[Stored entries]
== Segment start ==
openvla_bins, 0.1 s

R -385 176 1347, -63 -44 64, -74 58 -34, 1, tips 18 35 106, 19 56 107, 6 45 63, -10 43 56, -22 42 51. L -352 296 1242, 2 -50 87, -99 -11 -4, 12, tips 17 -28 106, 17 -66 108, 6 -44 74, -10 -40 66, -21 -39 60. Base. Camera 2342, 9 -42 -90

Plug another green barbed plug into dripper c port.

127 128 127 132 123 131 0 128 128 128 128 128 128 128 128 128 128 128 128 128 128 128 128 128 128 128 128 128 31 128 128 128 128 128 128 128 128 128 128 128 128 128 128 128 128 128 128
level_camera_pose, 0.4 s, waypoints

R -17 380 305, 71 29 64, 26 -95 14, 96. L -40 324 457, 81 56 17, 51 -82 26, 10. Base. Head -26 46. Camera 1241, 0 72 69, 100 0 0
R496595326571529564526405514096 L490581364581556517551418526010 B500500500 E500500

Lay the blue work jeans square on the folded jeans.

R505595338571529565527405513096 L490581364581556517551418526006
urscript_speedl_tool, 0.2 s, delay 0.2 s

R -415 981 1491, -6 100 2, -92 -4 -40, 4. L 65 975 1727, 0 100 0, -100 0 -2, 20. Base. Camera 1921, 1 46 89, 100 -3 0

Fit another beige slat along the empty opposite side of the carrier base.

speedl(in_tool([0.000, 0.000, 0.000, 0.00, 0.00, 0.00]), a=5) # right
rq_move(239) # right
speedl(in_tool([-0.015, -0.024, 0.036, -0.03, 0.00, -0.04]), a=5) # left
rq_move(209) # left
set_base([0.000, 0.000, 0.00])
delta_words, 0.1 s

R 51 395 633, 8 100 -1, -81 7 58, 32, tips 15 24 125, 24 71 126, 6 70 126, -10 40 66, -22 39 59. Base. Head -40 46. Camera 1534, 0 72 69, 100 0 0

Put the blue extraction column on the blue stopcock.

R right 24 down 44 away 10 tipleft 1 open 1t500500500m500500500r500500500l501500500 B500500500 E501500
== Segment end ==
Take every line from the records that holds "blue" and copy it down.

Lay the blue work jeans square on the folded jeans.
Put the blue extraction column on the blue stopcock.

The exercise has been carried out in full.